In an aspect according to the preceding aspects, the mixing device further comprises heating elements configured to heat the duct at a predetermined temperature and/or thermal insulating elements configured to maintain a predetermined temperature inside the duct, for example comprised between 40°C and 80°.
In an aspect according to the preceding aspects, the mixing device further comprises at least one divergent section and/or one convergent section.
In an aspect according to the preceding aspects, said cone shaped septum is disposed at one divergent section.
In an aspect according to the preceding aspects, said mixing device ends with a convergent section defining said outlet nozzle.
In an aspect according to the preceding aspects, the first inlet is arranged inside the second inlet.
In an aspect according to the preceding aspects, the first inlet is coaxial with the second inlet.
In an aspect according to the preceding aspects, the first inlet and/or the second inlet are coaxial with the main development direction.
In an aspect according to the preceding aspects, the first inlet is connected with a nozzle for water with emulsifying composition.
In an aspect according to the preceding aspects, a first channel is in fluid communication with the first inlet.
In an aspect according to the preceding aspects, a second channel is in fluid communication with the second inlet.
In an aspect according to the preceding aspect, an outlet from the second channel is arranged around the nozzle.
In an aspect according to the preceding aspects, the mixing device further comprises a choking arranged upstream of the rotor and/or upstream of the cone shaped septum.
In an aspect according to the preceding aspect, the choking is defined by a cone shaped septum having a central opening.
In an aspect according to the preceding aspects, the mixing device further comprises power generating means, for example a motor, disposed outside said duct and configured for rotating said helix shaped rotor.
In an aspect according to the preceding aspects, the helix shaped rotor is arranged inside the duct at a section having a constant section area.
In an aspect according to the preceding aspects, the outlet nozzle of the duct is provided with an external conical wall and with a cone.
In an aspect according to the preceding aspect, the cone is supported by brackets and defines, together with the external conical wall, a choking in the passage section for the liquid.
In an aspect according to the preceding aspects, the cone is defined by a tapering angle of about 40°.
In an aspect according to the preceding aspects, the external conical wall is distanced from the cone by a distance defined perpendicularly to the external conical wall and/or the cone.

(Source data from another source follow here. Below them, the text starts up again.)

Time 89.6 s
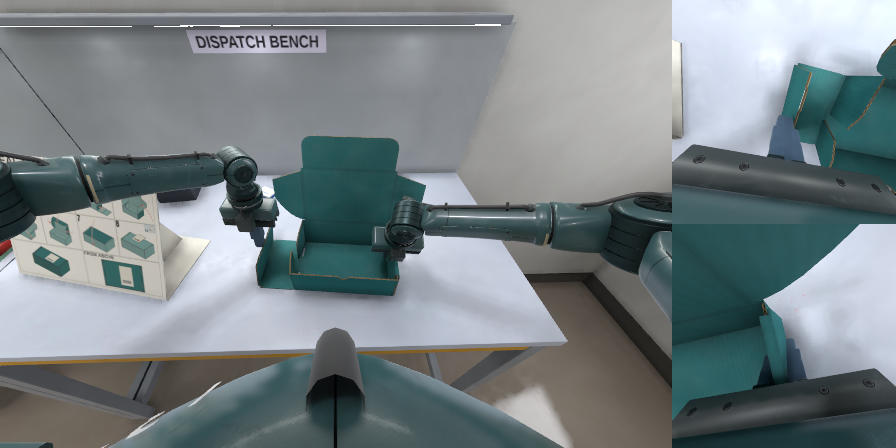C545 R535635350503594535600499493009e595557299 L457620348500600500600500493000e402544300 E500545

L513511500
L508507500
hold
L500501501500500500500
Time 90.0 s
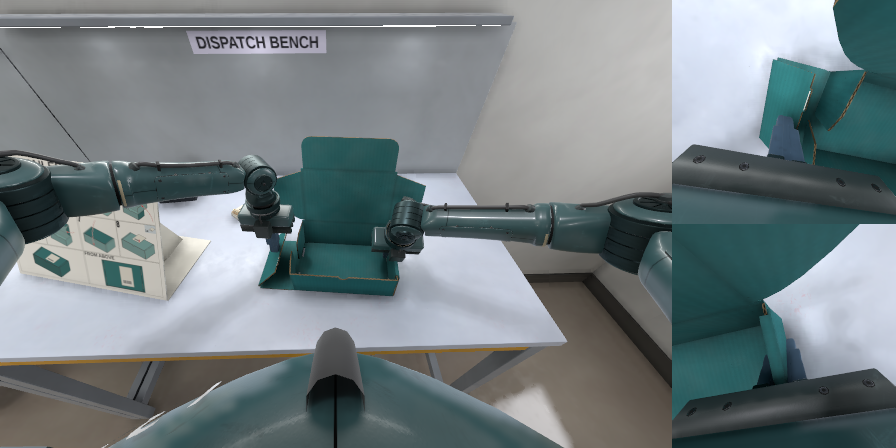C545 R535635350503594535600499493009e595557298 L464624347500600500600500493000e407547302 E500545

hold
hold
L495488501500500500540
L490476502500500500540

Such distance decreases along the main direction.
In an aspect according to the preceding aspects, the decrease of said distance is due to the orientation of the external conical wall with respect to the cone.
In an aspect according to the preceding aspects, the external conical wall has a tapering angle which is greater than the tapering angle of the cone, preferably has a tapering angle of about 50°.
In a second aspect, the invention relates to an apparatus for preparing a water/heavy fuel oil micro-emulsion according to claim 14, said apparatus comprising:

at least one heavy fuel oil feeding unit;
at least one emulsifying composition feeding unit;
at least one water feeding unit;
at least one mixing tank in fluid communication with the heavy fuel oil feeding unit, with the emulsifying composition feeding unit and with the water feeding unit;
a mixing device according to one or more of the preceding aspects and/or of the appended claims operatively connected to said mixing tank and disposed upstream of the mixing tank.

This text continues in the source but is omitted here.